My immediate postpartum experience in summer 2019 was, for the most part, uneventful.
I mean, other than medical trauma during birth that ultimately landed me back in the hospital at three days postpartum. And well, then we had feeding issues, during which a lactation consultant told me I had the “triple whammy” of traumas that decreased my milk production. And of course, like many other mothers in our country, I only had a three-month, unpaid maternity leave after which I sent my infant to daycare. Then there was the pandemic. She was ten months and suddenly we were home again, trying to enjoy an extended maternity leave amidst a flurry of anxiety and unknown.

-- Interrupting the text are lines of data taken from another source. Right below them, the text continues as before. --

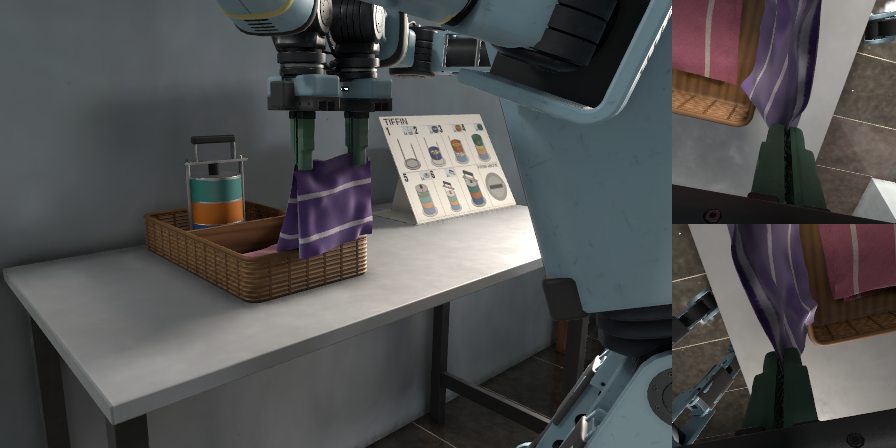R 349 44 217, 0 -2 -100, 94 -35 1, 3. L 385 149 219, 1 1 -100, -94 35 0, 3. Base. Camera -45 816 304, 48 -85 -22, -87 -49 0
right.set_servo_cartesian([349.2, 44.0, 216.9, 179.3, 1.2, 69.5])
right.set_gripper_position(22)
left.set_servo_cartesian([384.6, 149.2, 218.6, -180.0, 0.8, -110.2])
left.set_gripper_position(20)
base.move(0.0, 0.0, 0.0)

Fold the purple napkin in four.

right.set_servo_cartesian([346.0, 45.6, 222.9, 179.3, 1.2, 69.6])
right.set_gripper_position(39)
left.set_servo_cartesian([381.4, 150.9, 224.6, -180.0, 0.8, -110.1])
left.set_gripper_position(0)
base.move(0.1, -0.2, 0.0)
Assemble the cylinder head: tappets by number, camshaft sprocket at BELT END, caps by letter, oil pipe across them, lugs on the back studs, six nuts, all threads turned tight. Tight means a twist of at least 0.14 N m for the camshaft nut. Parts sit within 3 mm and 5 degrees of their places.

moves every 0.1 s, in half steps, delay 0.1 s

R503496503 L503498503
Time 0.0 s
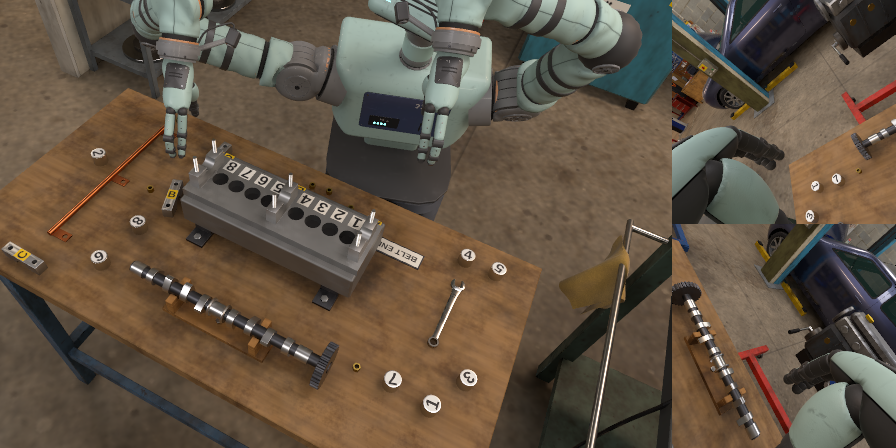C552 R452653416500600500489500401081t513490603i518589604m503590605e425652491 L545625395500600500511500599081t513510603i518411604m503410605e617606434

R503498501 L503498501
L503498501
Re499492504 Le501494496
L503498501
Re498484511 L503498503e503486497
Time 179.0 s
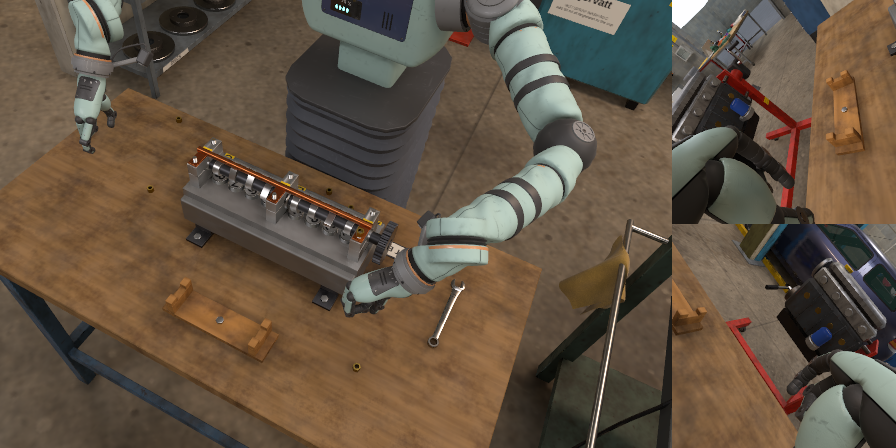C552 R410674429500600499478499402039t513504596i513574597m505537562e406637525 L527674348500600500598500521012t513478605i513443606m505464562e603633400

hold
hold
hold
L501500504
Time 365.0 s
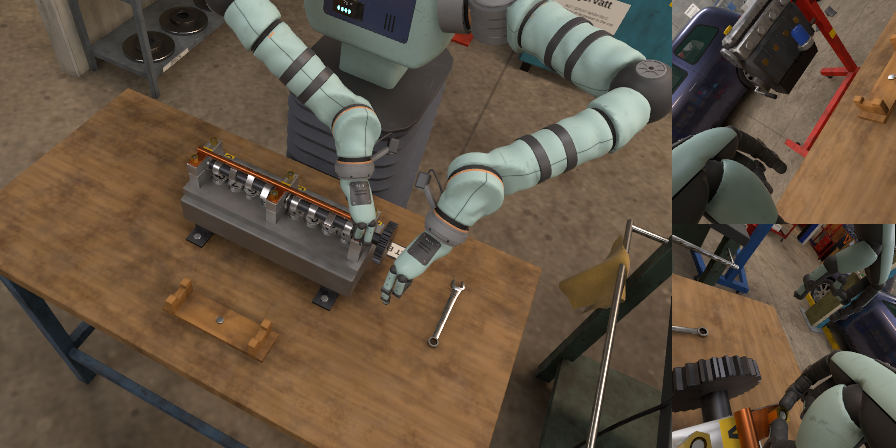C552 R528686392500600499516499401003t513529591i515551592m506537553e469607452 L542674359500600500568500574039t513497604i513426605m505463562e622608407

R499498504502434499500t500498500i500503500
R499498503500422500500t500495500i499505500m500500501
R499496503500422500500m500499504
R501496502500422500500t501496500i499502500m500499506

OK, so maybe it wasn’t uneventful.
The problem is that this eventful experience postpartum seems to be the new norm. I think most mothers might report a similar experience: a major medical event followed by a series of hurdles that disrupted our ability to mother, to meet our basic needs, and to heal.

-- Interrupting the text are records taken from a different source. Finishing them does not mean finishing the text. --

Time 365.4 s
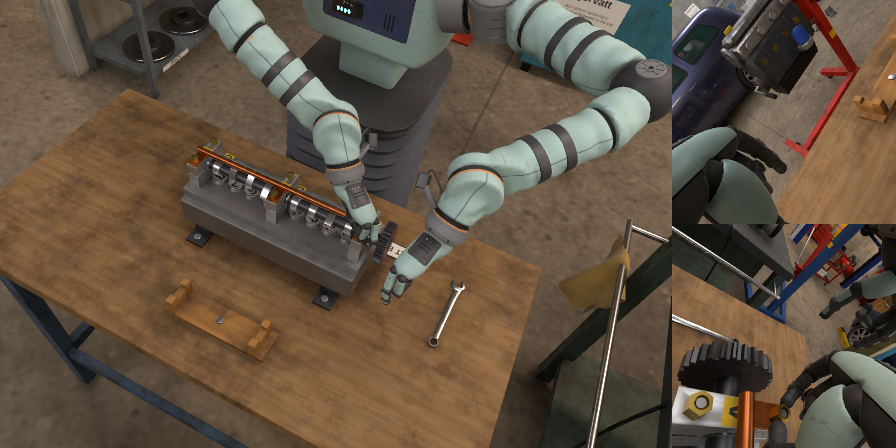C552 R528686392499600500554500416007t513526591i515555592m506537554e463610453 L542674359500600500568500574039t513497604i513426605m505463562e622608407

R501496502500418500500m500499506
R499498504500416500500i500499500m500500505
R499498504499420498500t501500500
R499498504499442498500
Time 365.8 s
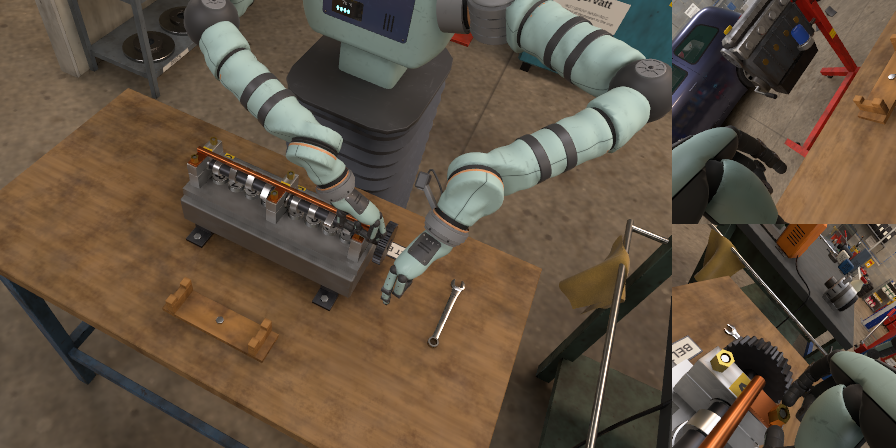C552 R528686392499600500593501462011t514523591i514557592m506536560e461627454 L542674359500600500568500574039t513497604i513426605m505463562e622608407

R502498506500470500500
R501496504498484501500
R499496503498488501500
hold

Despite all of this, I never developed severe symptoms of anxiety or depression that disrupted my daily life. I had several supportive factors at-bat for me — a village ready to support me and my baby, a partner who bonded and connected with our baby from the jump, and a baby who was a natural sleeper. I had very few risk factors going into pregnancy, and I am so very grateful for that.

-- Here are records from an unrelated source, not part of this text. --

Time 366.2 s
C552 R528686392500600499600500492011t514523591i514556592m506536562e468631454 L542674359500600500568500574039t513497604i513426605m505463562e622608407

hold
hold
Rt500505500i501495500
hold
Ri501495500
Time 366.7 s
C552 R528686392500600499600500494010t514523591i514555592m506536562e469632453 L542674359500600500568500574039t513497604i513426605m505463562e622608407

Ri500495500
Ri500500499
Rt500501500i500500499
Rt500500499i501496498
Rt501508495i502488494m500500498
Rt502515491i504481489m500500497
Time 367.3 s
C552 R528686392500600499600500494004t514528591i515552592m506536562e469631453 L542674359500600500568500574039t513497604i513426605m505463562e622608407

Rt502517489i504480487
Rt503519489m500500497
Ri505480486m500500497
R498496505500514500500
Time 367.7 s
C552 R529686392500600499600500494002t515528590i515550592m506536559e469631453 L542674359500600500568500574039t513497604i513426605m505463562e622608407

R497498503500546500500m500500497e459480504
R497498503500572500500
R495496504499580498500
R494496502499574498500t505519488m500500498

But my eventful postpartum, including the trajectory shift due to the pandemic, led to a realization that though my experience wasn’t abnormal, it was mild compared to what many other mothers experience and that, as a licensed mental health therapist, maybe I could help.
My name is Stacy McCann, and I’m a licensed clinical social worker and licensed behavior analyst. I spent the greater part of a decade working with families needing support through the early childhood experience. Toddlers and preschoolers were my jam, especially the ones with big feelings. But you can’t work with a three-year-old without working with their family, so the vast majority of my work was with parents.
And when I say parents, who do you think was showing up to the vast majority of appointments? You guessed it: mothers.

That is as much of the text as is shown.